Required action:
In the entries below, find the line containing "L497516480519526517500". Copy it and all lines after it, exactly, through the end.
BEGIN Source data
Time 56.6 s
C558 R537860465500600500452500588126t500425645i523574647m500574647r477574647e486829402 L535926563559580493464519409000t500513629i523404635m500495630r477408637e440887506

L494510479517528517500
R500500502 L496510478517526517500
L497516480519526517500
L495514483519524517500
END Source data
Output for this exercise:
L497516480519526517500
L495514483519524517500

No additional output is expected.